2) We appreciate the guidance regarding the direct variable cost per day of an acute care bed at Parnassus and reflect this change in our updated ROI calculation. We have also updated our Expected LOS reduction estimate based on additional information since our initial submission.

In our initial proposal, we described calculating the Expected LOS Reduction via chart review of patients admitted to Parnassus from 2/19/24-2/23/24 identified by inpatient Geriatrics providers as potentially CAH-eligible.
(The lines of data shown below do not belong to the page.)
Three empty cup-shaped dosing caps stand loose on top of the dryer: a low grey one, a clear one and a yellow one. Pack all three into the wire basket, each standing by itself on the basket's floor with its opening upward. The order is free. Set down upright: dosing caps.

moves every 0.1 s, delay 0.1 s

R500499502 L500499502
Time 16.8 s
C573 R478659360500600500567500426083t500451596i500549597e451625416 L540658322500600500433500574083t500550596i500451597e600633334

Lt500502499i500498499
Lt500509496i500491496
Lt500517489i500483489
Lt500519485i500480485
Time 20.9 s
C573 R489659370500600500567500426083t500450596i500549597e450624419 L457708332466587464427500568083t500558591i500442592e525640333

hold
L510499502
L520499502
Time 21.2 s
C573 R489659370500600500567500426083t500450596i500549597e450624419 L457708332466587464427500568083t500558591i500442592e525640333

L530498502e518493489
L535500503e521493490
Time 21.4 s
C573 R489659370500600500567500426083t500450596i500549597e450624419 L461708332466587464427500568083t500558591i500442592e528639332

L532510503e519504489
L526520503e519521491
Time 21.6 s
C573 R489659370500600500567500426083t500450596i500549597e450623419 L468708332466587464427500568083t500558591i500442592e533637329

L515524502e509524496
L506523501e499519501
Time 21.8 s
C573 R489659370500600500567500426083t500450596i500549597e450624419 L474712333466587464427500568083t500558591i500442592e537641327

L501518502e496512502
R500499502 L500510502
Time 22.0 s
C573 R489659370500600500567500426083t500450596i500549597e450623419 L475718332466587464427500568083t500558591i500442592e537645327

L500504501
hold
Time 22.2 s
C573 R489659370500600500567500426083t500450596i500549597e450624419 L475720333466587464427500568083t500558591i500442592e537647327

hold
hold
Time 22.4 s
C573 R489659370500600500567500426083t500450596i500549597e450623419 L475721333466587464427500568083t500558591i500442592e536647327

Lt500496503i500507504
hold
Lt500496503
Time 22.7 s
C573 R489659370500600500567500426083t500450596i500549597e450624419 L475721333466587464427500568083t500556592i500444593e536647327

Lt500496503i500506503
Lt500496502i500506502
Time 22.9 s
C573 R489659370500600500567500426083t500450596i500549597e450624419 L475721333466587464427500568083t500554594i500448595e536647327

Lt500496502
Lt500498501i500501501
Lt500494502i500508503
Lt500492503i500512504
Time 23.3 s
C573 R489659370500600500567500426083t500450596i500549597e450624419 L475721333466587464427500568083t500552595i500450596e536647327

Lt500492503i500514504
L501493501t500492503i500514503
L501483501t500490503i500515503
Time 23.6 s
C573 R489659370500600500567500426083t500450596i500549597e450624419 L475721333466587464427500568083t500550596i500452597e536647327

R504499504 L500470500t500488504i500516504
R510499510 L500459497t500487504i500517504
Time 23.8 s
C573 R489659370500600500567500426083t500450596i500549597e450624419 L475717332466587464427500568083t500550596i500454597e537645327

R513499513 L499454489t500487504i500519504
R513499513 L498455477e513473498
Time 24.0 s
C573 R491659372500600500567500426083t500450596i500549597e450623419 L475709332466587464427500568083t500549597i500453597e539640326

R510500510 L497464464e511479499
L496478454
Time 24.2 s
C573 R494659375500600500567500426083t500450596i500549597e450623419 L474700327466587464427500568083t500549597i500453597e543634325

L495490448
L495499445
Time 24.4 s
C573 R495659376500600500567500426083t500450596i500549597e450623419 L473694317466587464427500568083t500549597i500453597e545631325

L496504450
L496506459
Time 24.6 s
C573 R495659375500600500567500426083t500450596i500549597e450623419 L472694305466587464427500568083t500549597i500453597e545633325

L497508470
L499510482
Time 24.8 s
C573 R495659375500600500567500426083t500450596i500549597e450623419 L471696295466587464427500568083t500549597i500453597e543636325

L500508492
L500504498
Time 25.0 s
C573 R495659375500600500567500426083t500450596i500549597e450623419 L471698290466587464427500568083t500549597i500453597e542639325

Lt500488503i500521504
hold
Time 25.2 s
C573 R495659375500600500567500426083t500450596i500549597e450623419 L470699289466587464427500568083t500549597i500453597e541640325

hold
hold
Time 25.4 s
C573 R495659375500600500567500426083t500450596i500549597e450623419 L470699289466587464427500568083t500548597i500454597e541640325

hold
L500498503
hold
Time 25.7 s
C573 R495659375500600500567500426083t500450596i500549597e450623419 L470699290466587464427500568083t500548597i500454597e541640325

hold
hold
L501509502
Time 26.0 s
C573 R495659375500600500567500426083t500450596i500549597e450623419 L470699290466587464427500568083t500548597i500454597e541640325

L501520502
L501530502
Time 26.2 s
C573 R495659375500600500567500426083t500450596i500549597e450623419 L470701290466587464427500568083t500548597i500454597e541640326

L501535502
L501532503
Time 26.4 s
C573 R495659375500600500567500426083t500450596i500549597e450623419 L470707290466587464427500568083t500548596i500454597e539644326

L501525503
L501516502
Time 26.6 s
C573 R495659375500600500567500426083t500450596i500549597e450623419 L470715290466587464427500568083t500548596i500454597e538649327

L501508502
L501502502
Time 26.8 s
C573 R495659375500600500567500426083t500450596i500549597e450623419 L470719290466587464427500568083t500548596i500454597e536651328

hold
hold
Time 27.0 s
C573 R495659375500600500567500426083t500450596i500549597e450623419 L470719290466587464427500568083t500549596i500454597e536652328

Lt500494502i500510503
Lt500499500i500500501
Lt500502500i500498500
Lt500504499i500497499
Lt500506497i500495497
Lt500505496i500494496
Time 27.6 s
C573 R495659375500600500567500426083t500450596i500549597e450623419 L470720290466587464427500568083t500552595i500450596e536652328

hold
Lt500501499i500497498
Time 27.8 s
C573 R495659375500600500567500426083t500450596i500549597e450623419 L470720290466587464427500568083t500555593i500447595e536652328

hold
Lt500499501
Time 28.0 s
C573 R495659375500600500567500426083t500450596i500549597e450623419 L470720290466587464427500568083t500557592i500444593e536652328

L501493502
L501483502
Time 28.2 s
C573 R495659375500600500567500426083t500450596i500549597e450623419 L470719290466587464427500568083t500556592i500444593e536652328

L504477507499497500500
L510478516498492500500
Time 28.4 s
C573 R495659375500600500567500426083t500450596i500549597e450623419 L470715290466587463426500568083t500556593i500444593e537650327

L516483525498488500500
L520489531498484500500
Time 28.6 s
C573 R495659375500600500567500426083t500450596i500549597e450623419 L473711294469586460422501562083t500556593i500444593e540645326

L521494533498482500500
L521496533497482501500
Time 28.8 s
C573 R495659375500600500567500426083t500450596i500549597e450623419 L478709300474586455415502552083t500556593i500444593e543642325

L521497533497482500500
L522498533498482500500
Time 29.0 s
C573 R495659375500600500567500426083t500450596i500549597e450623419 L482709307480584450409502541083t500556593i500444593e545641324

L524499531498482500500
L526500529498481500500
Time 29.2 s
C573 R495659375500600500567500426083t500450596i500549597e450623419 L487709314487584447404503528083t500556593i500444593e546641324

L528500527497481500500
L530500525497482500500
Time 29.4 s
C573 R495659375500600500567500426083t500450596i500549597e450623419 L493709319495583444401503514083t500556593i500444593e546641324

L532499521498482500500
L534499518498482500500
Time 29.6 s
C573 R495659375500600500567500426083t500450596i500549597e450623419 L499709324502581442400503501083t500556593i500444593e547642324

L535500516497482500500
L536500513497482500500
Inpatient Geriatrics providers identified 13 potentially CAH-eligible patients. At the time of our initial submission, 7 discharged to home (all with home health), 4 discharged to SNF, and 2 were still admitted. Both patients who were admitted at the time of our initial submission have now been discharged. One of these patients discharged to SNF, and the other discharged to home (again with home health). We identify at least 3 opportunity days in this latter admission. 

Our Expected LOS Reduction estimate now reflects this additional information. Our proposal now reads as follows (Direct Cost Savings table, footnote D): "Two providers reviewed the admissions of the 8 patients discharged home and found 16 opportunity days (average 2 opportunity days/admission) based on case management notes, inpatient provider disposition estimation, and clinical documentation."

Finally, in addition to calclulating direct cost savings savings (as above), we have also estimated the contribution margin of 160 bed days made available to treat additional patients at Parnassus. The contribution margin was calculated using UCSF Finance data and with guidance from UCSF Health Value Improvement. This analysis is described in footnote F of the Contribution Margin of Acute Bed Day Backfill table.

This is such an important and thoughtful proposal that would help reduce many of the barriers that homebound older adults and their families/caregivers face in accessing medical care after a hospitalization.